The hierarchy approach, sometimes known as the “divide and conquer” strategy, is breaking a module down into smaller units and then repeating the process on those units until the complexity of the smaller portions is manageable. This method is often very comparable to software development, where complex programs are divided into smaller and smaller portions until simpler subroutines with clear functions and interfaces can be constructed. A VLSI chip’s design may be categorized into three areas. In each area independently, a hierarchy structure can correspondingly be specified. However, it is crucial for the design’s simplicity that the hierarchies in various domains can be simply mapped into one another. Partitioning a complicated system into its numerous functional pieces will help with the actual manifestation of these blocks on the chip in the physical environment. To create a usable floor plan, the approximate size and shape of each sub-module should be calculated.

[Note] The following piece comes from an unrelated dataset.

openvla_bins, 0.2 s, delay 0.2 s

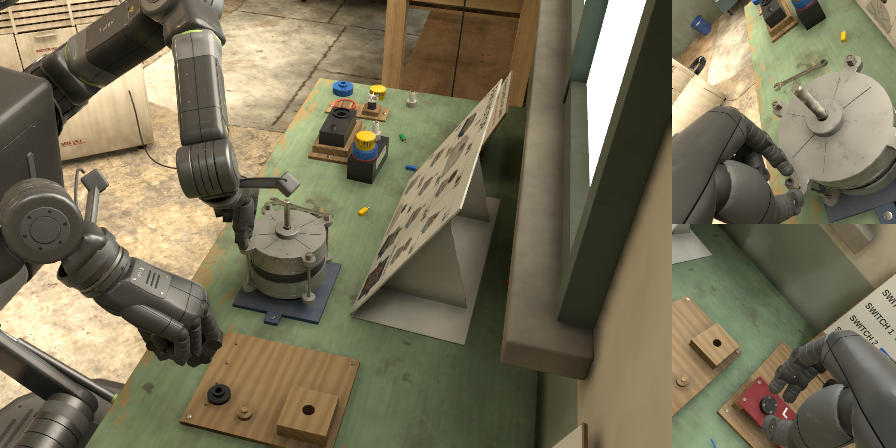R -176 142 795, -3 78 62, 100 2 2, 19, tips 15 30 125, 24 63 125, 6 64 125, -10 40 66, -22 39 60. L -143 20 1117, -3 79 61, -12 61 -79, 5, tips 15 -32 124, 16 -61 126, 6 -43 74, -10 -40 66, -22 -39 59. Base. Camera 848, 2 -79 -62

Six categories can be used to split the design hierarchy in VLSI.
Step one: System specifications come first. It is characterized both broadly and specifically, as well as in terms of its features, speed, size, etc.

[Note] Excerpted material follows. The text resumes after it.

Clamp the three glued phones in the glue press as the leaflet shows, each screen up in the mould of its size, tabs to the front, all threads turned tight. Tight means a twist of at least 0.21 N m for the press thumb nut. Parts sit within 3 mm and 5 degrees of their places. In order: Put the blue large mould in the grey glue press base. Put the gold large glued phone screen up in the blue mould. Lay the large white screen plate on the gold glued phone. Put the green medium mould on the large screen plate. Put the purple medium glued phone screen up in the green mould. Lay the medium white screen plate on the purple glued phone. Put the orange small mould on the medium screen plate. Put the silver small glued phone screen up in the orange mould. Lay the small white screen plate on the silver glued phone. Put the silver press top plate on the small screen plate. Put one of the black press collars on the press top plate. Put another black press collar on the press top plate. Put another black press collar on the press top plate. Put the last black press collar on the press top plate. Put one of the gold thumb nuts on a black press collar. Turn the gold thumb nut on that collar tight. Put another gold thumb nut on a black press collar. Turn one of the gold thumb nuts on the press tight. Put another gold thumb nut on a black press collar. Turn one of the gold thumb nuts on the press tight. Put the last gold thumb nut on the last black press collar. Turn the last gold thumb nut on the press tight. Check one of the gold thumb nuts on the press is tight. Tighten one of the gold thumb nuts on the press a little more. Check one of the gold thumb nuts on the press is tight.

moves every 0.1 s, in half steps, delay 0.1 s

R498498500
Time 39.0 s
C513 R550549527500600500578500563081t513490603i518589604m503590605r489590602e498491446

Step two: The next is the abstract high-level model, which provides details on how each block behaves and how they interact with one another in the system.

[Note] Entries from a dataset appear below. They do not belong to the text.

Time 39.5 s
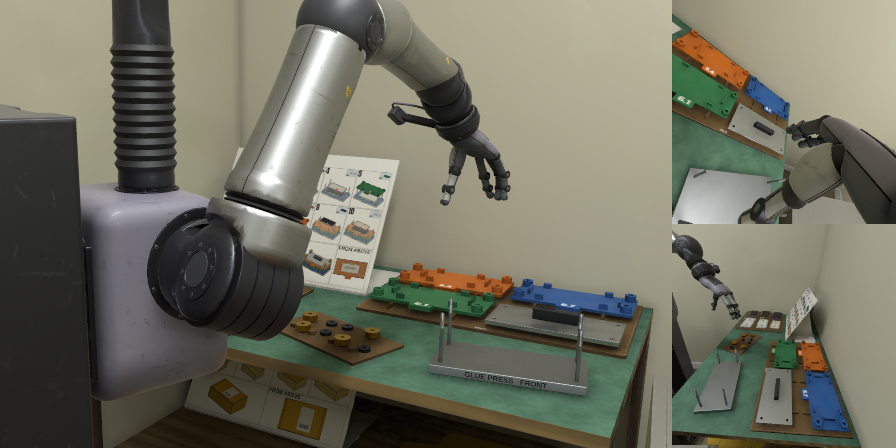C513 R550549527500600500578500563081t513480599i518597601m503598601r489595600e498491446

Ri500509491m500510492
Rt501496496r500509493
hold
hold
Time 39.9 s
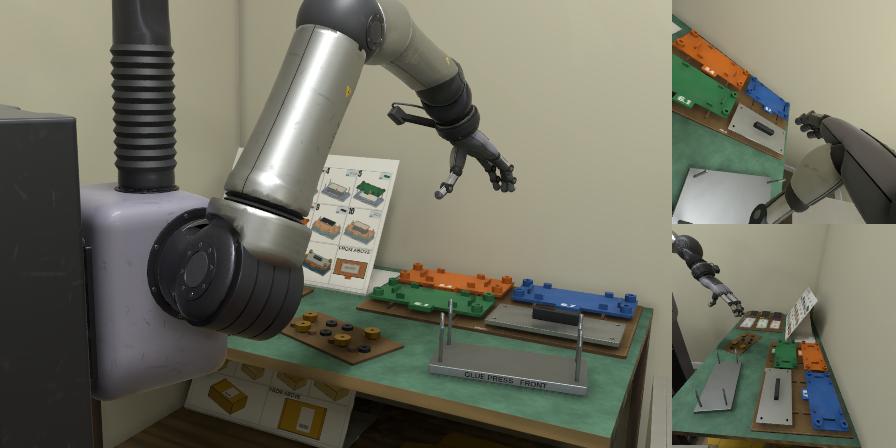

Step three: The following step is logic synthesis. In this stage, the network’s logic architecture is provided by outlining the basic gates and building blocks required to construct each unit.
Step four: The next step involves circuit designs in which transistors are employed as switches and Boolean variables are seen as changing voltage signals. The network is constructed on a small patch of silicon at the next stage of physical design.
Step five: Manufacturing is the final phase, after which a finished design process is transferred to the production line.
The Top-down design involves numerous processes that are initially highly theoretical and abstract, and there isn’t a direct connection to silicon until several steps are finished. This architecture is acceptable in the design of contemporary digital systems and is comparable to the Cell-based Design Flow. In top-down design, co-designing while integrating Hardware/Software is essential. Contrarily, bottom-up design begins at the silicon or circuit level by creating basic components like logic gates, adders, and registers. This design, which is comparable to the Full-custom Design Flow, is typically appropriate for smaller projects. There are many benefits to the design hierarchy in VLSI. When building complicated chips, design hierarchy in VLSI, for instance, improves productivity.
This does not imply that Full-flat design is ineffective or that Hierarchical design has entirely supplanted that method. However, during the implementation stage, Hierarchical design offloads the burden of Full-flat flow. The majority of businesses are still employing Full-flat-flow at the signoff stage to double-check everything and ensure there are no errors in between. Nevertheless, employing a hierarchical method allows designers to save a lot of time, even during the implementation phase.